Однако про себя он признал мудрость сказанного Слитом. Как хрупка, думал он, связь, объединяющая наше правительство! Только одна добрая воля поддерживает ее. Доминик Барджазед показал, что измена может уничтожить добрую волю, а запугивание тоже можно считать изменой. Но, когда закончится этот конфликт, станет ли Маджипур прежним?

7

После Макропрозоса были другие города, и все они не тратя времени, приняли суверенность светловолосого Лорда Валентина.

На это и надеялся Валентин. Эти речные жители не испытывали вкуса к войне и ни один из этих городов не подумал сражаться ради установления, кто из соперников истинный Корональ. Раз Пендивейн и Макропрозос покорились, остальные быстро подравнялись по ним. Но Валентин подумал, что речные города с той же готовностью сменят преданность, если увидят, что прилив удачи качнется к темному Короналю. Законность, помазание, воля Божества – все это в реальном мире значит куда меньше, чем предполагают в Горном Замке.

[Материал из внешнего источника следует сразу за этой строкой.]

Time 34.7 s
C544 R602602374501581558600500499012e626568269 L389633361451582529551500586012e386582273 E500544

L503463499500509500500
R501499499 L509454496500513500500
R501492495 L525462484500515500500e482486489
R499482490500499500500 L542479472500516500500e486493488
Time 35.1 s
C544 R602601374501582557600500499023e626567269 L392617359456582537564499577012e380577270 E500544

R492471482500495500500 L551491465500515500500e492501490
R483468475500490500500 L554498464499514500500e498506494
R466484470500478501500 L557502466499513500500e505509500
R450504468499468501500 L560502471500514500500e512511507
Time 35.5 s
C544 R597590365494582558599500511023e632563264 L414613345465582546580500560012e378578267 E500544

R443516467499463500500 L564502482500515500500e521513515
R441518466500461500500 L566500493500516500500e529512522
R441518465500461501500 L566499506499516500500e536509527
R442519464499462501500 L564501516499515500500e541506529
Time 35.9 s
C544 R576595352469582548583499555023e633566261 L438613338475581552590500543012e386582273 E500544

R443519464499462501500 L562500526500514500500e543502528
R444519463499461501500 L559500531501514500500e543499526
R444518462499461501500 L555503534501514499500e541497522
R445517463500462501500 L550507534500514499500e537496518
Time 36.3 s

Но все-таки лучше иметь хотя бы номинальную поддержку приречных городов, чем их насмешки над его требованиями. С каждого он взял рекрутов – немного, по тысяче с города, но его армия быстро росла, и он опасался, как бы она не оказалась слишком неповоротливой. Хотел бы он знать, что думает Доминик Барджазед о событиях вдоль Глейга. Может трусит, думая, что все двадцать миллиардов жителей Маджипура выступят против него? Или просто тянет время, устраивая внутреннюю линию защиты, и готов ввергнуть планету в хаос, лишь бы не отдать Гору?

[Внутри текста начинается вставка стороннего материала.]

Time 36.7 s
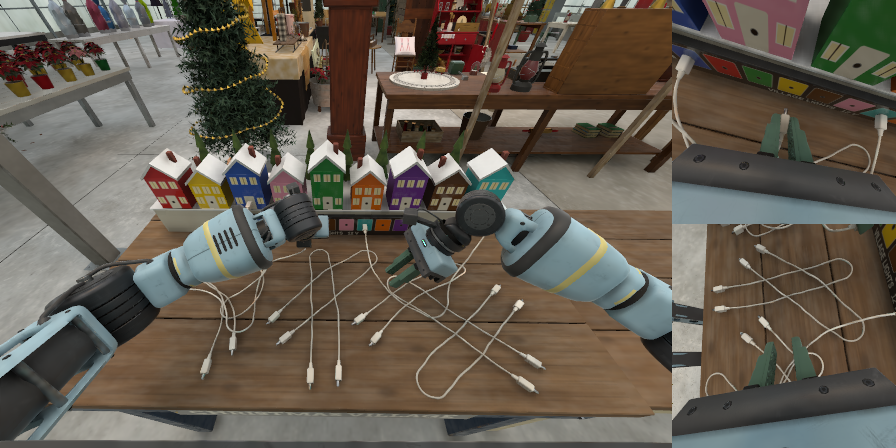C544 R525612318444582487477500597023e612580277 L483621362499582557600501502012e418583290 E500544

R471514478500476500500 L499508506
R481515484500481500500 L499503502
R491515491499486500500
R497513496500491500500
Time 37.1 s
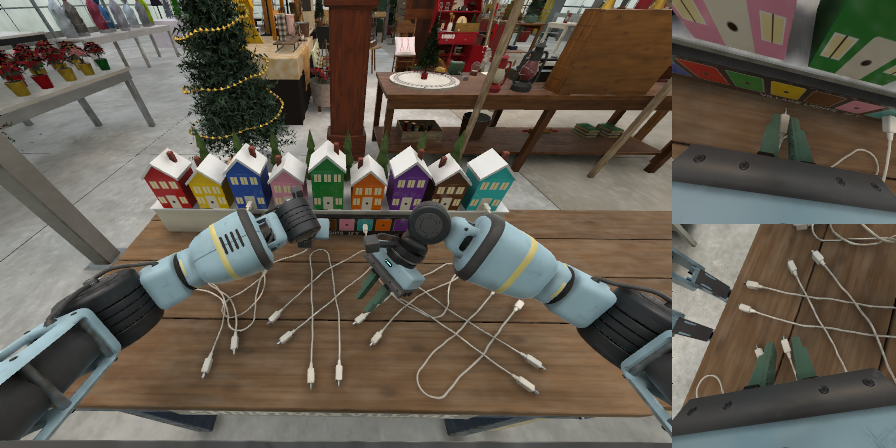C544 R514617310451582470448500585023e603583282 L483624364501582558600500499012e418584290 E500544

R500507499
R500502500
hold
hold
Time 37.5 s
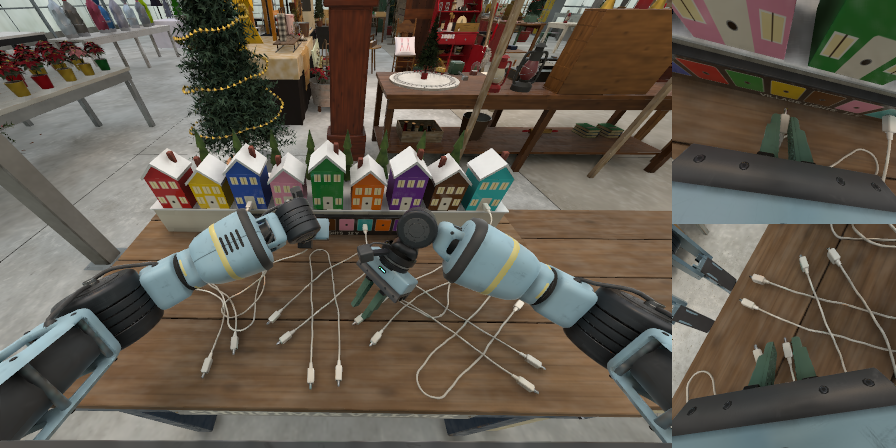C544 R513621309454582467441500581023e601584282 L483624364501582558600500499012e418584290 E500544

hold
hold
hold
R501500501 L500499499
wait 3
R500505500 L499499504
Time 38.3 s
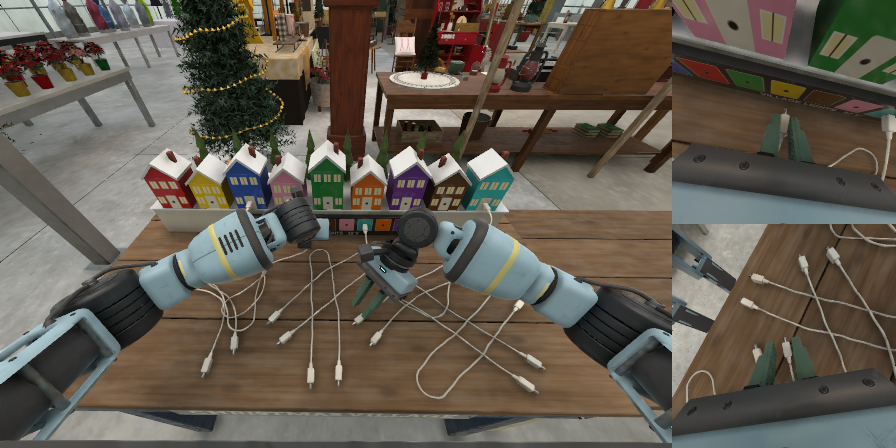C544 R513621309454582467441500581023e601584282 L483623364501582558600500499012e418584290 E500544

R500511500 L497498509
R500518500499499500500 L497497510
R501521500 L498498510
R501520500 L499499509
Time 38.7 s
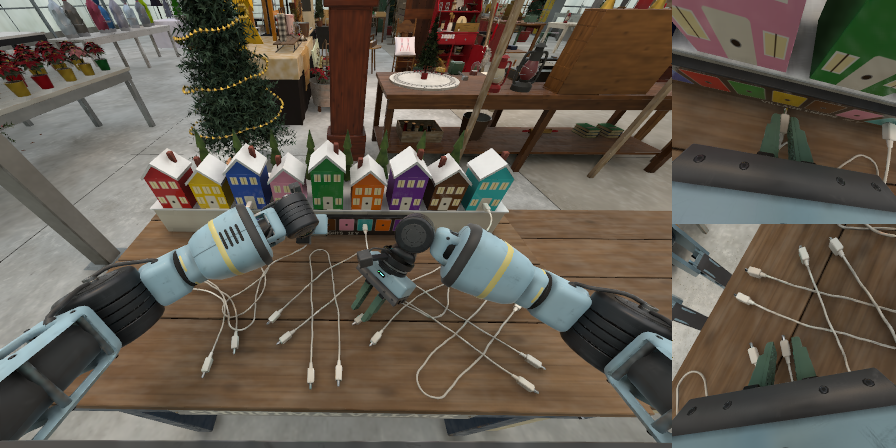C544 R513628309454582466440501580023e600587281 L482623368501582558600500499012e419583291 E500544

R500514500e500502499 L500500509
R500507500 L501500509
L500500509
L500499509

Путешествие по реке продолжалось. Они были на подступах к громадному плато и бывали дни, когда Глейг, казалось поднимался перед ними вертикальной стеной воды.

Все здесь было знакомо Валентину, просто что в юности он часто бывал в верховьях всех Шести Рек, охотился или рыбачил с Вориаксом или Илидатом, а то просто спасался ненадолго от сложностей своего воспитания. Его память возобновилась почти полностью, процесс излечения продолжался, и вид хорошо знакомых мест резко высветлял образы прошлого, которое попытался стереть Доминик Барджазед. В городе Дзерике, здесь, в верховьях Глейга, Валентин однажды всю ночь играл со старым вруоном и в бесконечных бросаниях костей проиграл кошелек, меч, верховое животное, свое благородное звание и все земли, кроме одного клочка болота, а затем все это отыграл. Правда, он всегда подозревал, что его компаньон осторожно поворачивал вспять поток своего успеха, вместо того, чтобы радоваться победе. Как бы то ни было, это был полезный урок. А в Гизельдорне, где население жило в войлочных палатках, он и Вориакс провели веселую ночь с черноволосой ведьмой, которая утром привела их в трепет, раскинув семена пингла на их будущее и объявив, что им обоим суждено стать королями. Вориакс был очень расстроен этим пророчеством, поскольку решил, что они должны будут править совместно как совместно обнимали ведьму, а такое двойное правление было неслыханным делом на Маджипуре. Им не пришло в голову, что Валентин может стать преемником Вориакса. А в Эмбломорне, самом юго-западном из Пятидесяти городов, Валентин, тогда еще почти мальчик, скакал через лес, упал и сломал левую ногу. Обломки кости торчали наружу, и Илидат, как мог, поправил их, прежде чем им удалось добраться до помощи. После этого осталась легкая хромота. Но теперь эта хромая нога, как с удовольствием подумал Валентин, принадлежит Доминику Барджазеду, а тело, которое дали Валентину, не имеет никаких изъянов.